Whittle away at inline `<script>` tags
Ideally we would have no inline JS which would allow us to tighten down our Content Security Policy. That's going to be hard to remove entirely, but if we can remove all of the pages that specify <script> we can use a nonce to cover the ones included in output_header() and slim_header() via $extra_args["js_data"] (see https://developer.mozilla.org/en-US/docs/Web/HTTP/Headers/Content-Security-Policy/script-src#unsafe_inline_script).
So we should:
- Move JS code to
.jsfiles when possible - Any code we can't move to
.js. files needs to be lifted into$extra_args["js_data"]so it can be covered under a (to-be-developed) nonce mechanism.
Closing this ticket would be having no <script> content in PHP code outside that created in html_page_common.inc and a nonce mechanism cover the header-inserted code.
If we do ever get to disable inline scripts, be aware that I believe it may break people's extensions, which is kind of the point, but we may get some feedback in that regard.
@chrismiceli - do you have thoughts or suggestions on how to reduce the number of individual .js files that we create as part of this effort? I know that it's a best practice to reduce the number of round-trips to the server and this feels like we'll be creating a bunch of individual .js files.
@chrismiceli - do you have thoughts or suggestions on how to reduce the number of individual
.jsfiles that we create as part of this effort? I know that it's a best practice to reduce the number of round-trips to the server and this feels like we'll be creating a bunch of individual.jsfiles.
We definitely could create 1 or more minified bundles based on usage patterns or roles, but really I'm not 100% sure it is worth the effort. With http1.1 with keep alive or http2/3, there is only 1 TCP connection per server so there isn't a huge penalty to not bundling. Even more modern sites are kind of going away with it and instead having tons of es modules with various imports, etc.
Minifying would probably be trivial to do and reduce page load size, but our client side performance according to lighthouse is already really good: https://pagespeed.web.dev/analysis/https-www-pgdp-net-c/wf00h7vgv8?form_factor=desktop. Minifying does make debugging harder, but not really that much to be honest.
If you want me to investigate what these strategies could look like for pgdp, I could, but want to confirm the goals clearly.
tl;dr: Hold off on any investigation until I see if we can support http/2.
I'm less worried about making them smaller than making fewer of them. With http 1.1 the client makes up to 6 TCP concurrent TCP connections to the server per browser -- because of keepalive more than one resource will be downloaded on that connection though. We're currently hitting a resources limit on PROD with the number of concurrent connections under high load.
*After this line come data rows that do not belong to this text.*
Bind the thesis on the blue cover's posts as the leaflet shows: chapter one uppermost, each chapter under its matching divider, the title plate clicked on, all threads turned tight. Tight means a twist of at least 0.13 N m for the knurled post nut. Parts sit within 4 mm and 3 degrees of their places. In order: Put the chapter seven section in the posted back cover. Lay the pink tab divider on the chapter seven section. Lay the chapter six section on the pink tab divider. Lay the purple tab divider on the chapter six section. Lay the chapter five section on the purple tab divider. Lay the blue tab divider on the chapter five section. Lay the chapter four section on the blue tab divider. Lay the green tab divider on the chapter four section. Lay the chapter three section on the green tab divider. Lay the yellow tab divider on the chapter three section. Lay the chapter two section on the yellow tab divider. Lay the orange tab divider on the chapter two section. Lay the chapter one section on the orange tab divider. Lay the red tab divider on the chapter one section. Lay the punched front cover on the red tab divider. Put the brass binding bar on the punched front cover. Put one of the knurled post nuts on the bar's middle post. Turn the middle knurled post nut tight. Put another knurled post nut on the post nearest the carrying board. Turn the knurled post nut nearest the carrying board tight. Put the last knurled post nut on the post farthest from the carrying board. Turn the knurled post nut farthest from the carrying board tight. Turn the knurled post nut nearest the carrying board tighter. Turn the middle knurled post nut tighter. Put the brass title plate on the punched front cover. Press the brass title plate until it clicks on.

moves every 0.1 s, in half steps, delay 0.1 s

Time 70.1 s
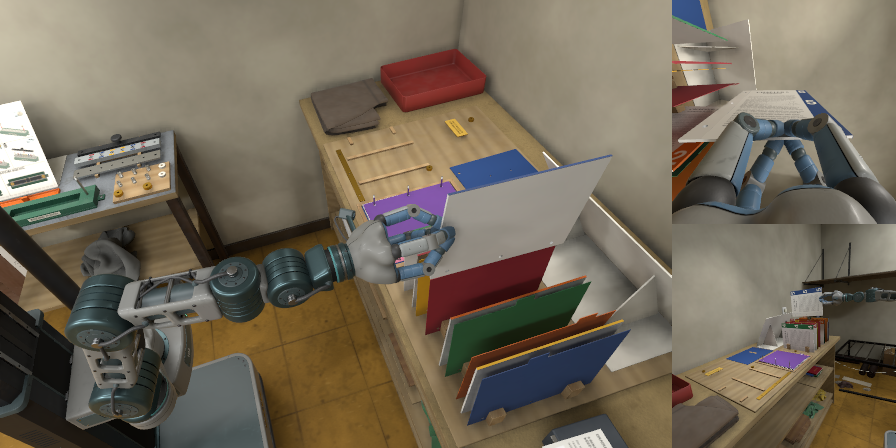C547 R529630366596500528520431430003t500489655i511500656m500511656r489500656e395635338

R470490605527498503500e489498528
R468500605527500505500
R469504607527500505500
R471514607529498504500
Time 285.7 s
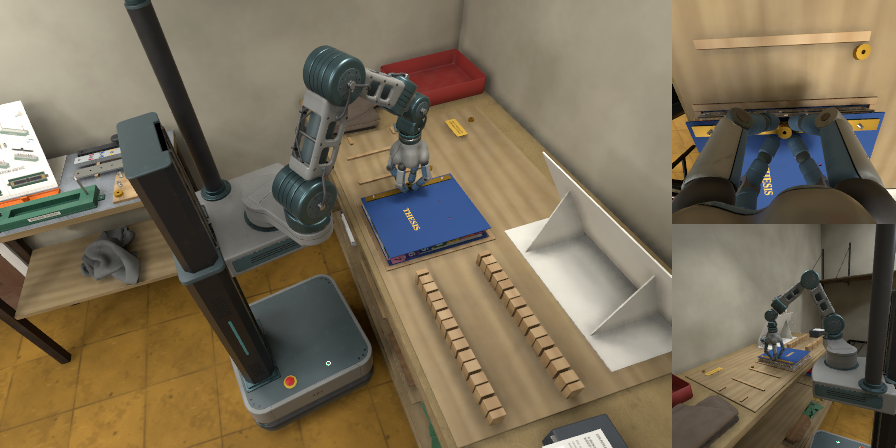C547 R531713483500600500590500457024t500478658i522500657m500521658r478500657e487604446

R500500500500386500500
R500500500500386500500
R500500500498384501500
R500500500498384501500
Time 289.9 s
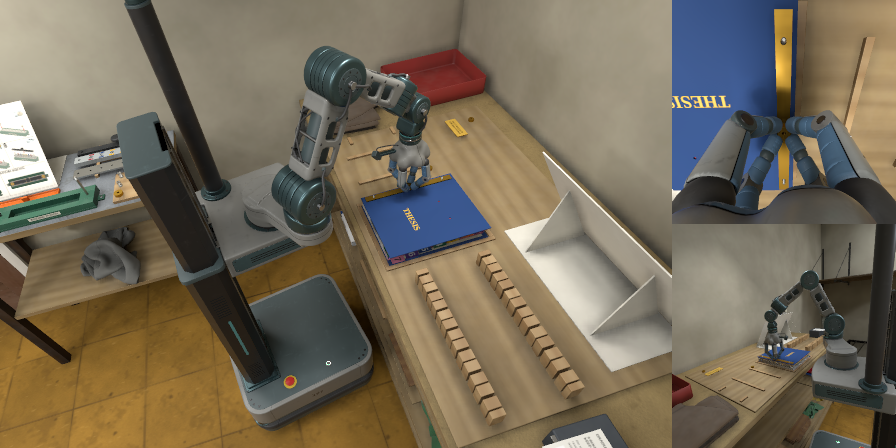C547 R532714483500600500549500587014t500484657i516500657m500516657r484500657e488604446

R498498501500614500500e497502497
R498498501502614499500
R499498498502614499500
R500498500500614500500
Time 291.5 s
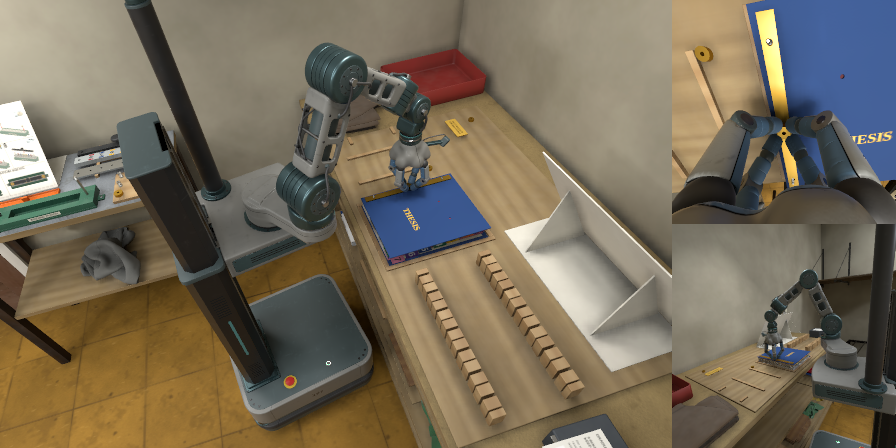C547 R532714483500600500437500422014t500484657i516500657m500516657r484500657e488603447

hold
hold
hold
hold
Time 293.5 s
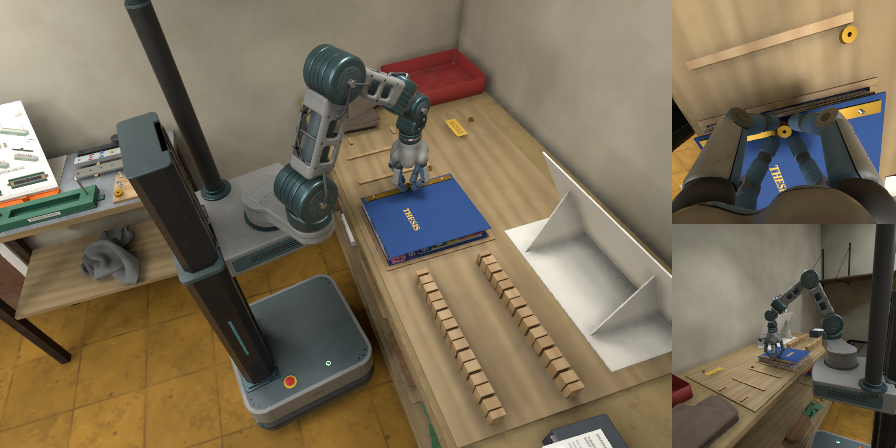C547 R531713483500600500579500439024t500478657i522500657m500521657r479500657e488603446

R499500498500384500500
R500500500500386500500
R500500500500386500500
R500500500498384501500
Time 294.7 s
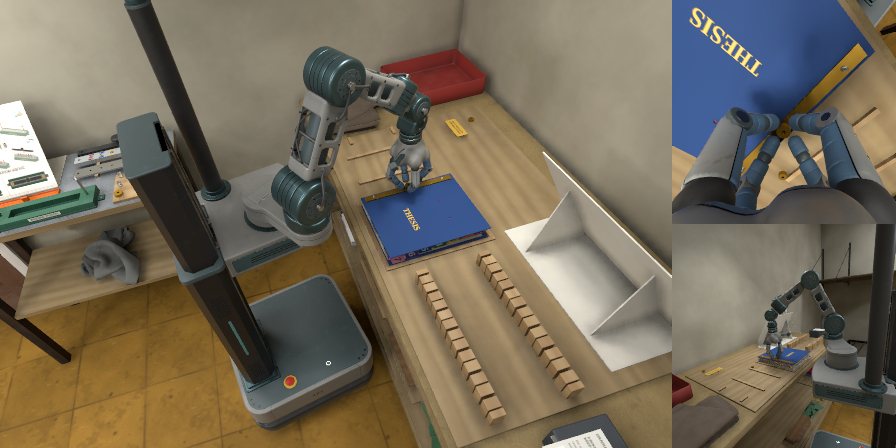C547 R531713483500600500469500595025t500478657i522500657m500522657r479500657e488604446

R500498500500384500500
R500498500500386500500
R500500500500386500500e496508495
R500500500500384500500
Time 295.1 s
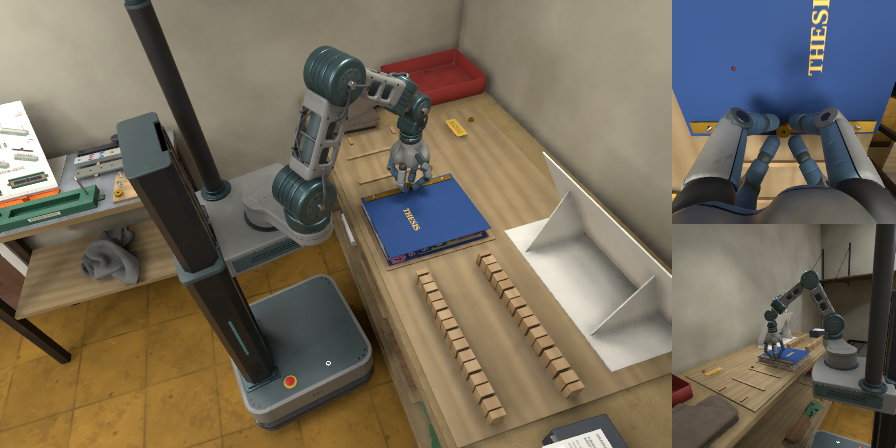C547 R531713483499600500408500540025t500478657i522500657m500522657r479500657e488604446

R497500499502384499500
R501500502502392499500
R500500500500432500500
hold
Having clients have more files to download will only make that worse (although only slightly worse due to caching). http/2 would be much more efficient but we can't currently support it because it requires a non-prefork Apache MPM, but mod_php will only work with the prefork MPM. To move to a non-prefork MPM we have to move to php-fpm which, in theory, will work but I have some concerns with how gettext will work with php-fpm due to how it works.
I need to do some testing on TEST to see if we can move to php-fpm and then I'd rather do that and evaluate how things go before doing any major research or work on reducing the number of .js (and .css) resources our pages request.
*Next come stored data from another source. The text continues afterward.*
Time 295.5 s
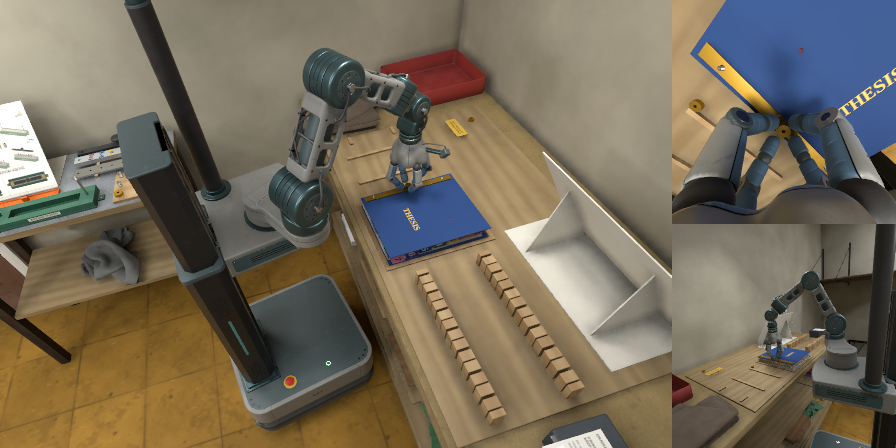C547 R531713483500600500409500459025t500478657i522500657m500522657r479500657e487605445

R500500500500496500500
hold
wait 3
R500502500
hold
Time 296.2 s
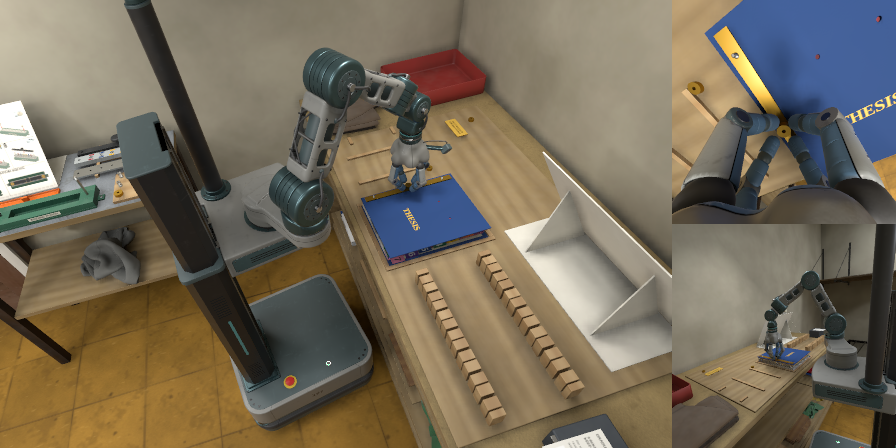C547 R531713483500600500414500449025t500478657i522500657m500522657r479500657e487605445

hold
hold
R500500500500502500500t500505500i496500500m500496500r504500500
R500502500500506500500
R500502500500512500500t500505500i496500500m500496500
The majority of remaining inline JS is in the following areas which we are intending to revise for other reasons:
- The proofreading interface (toolbox, preview, wordcheck, proofframe)
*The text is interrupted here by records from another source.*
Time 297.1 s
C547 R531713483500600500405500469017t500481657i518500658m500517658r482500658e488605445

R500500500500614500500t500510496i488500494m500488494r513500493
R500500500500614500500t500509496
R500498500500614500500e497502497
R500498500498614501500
- pinc/js_newwin.inc which is used in various places. This does not now work how it was originally intended because of changes in browsers to discourage use of pop-up windows and is inconsistent in different browsers. See issue #405.
- tools/project_manager/diff.php. See pull request #1114
- tools/authors. Was ther some discussion of removing this entirely?
tools/authors. Was ther some discussion of removing this entirely?
Yes, this code is getting deleted completely, probably after the next code release but maybe before. (see https://www.pgdp.net/phpBB3/viewtopic.php?t=82401)
A common case is getting translated strings into javascript functions. Should we standardize the way we do this, particularly in the new Proofreading Interface. Perhaps using an API to get an array of translated strings would avoid any security issues?
I've seen a couple of different approaches, but we could do an API or just dump in them in the DOM as some JSON on a data-attribute or something as well. That would avoid another round to the server.